Don’t get mad at us for not naming the biter. It’s not up to us anyways.  

  1. My child doesn’t seem to nap well in your class. 

Thank you for piling on the guilt. Naptime is the time of day when daycare teachers work the absolute hardest.  

Picture a roomful of grumpy children who don’t think they’re tired. None of them want to lie down and go to sleep. Half of them are melting down at the thought, and half of them are running crazy circles around the room, stimulated by nervous energy. It’s a win if we can get everyone on their own cot.  

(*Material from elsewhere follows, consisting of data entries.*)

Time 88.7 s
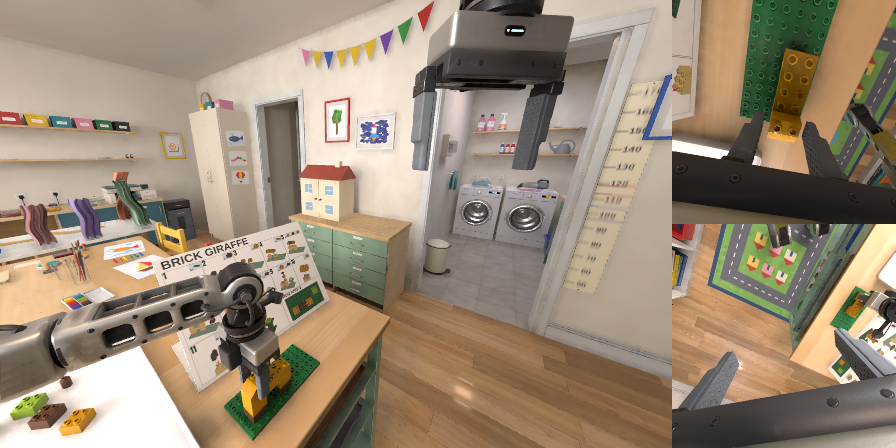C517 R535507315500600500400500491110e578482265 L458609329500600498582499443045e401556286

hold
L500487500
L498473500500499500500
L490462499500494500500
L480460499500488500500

Some children nap better at daycare, for some reason. Some children don’t. We try very hard to provide a calm, quiet environment for your child to sleep in. But sometimes, it’s out of our control. We’re sorry.  

  1. We’re switching back to pull-ups. 

To be fair, some daycare teachers might welcome this sentence. But a lot of them would agree with me – it’s better to get potty training over and done with. Wiffle-waffling just prolongs the agony.  

What happens when you switch back to pull-ups is that it slows the progress that was being made, and forces us to go through the whole process again in a month or two.  

Once you decide that your child is ready to potty-train – GO FOR IT!  

  1. What happened to Babyboo’s shorts? 

This is another guilt-inducing sentence we hear a lot. The word “shorts” could be substituted with “pacifier”, “hairbow”, or any number of other odd items that get brought to daycare and assimilated into the collection. Children lose things, throw things, and hide things. Sometimes their own, sometimes others’.  

We do try to keep track of everything by putting personal items into cubbies, but not everything always makes it in. Be patient with us, as we’re on the lookout for your child’s items.  

My best suggestion is that if you bring extra clothes for your child to keep at daycare, don’t be sending your favourite outfits. Send that ugly sweater grandma got her for Christmas, and those leggings that don’t match anything else at home. That way, if they do happen to go missing, it’s not a great loss.  

  1. That doesn’t look very safe. 

Daycares are obsessively safe. You have no idea how many safety rules we have to constantly observe. If you are concerned that your child is not safe at daycare, chances are, you are a helicopter parent and need to take a deep breath and let your child go a little.  

What I dislike most about this sentence is that if authorities get wind of it, it often results in another rule for us to follow. On top of the 1001 other rules we’re already trying to keep straight.  

  1. Can I make cupcakes for Babyboo’s birthday? 

This one just makes me sad. One of those 1001 rules is that outside food can’t be brought in for everyone to have unless it is pre-made and the nutrition and ingredients labels are on it. It breaks my heart every time a parent asks if they can bring in a homemade cake or pie for their child’s birthday, and I have to tell them no.  

The good news is, you can go to Publix and pick up their bakery made cupcakes and bring those. 🙂  

  1. We’re moving away. 

This is another heart breaker. I’m not saying you should never say it, because obviously circumstances dictate when you have to move. But it is something we as teachers dread hearing, especially when we’re particularly attached to a child (which happens ALL THE TIME).  

I still get sad thinking about some of the kids who moved away during my time as a daycare teacher. We love the children in our care, and wish we could always be a part of their lives.   

Here's a little insight into the minds of daycare teachers everywhere. Are you brave enough to read it? | Mom but not a Mom

 

So, daycare teachers, what else do you dread hearing from parents?  

Parents, how do you feel now that you’ve got a little insight into the mind of your child’s teacher?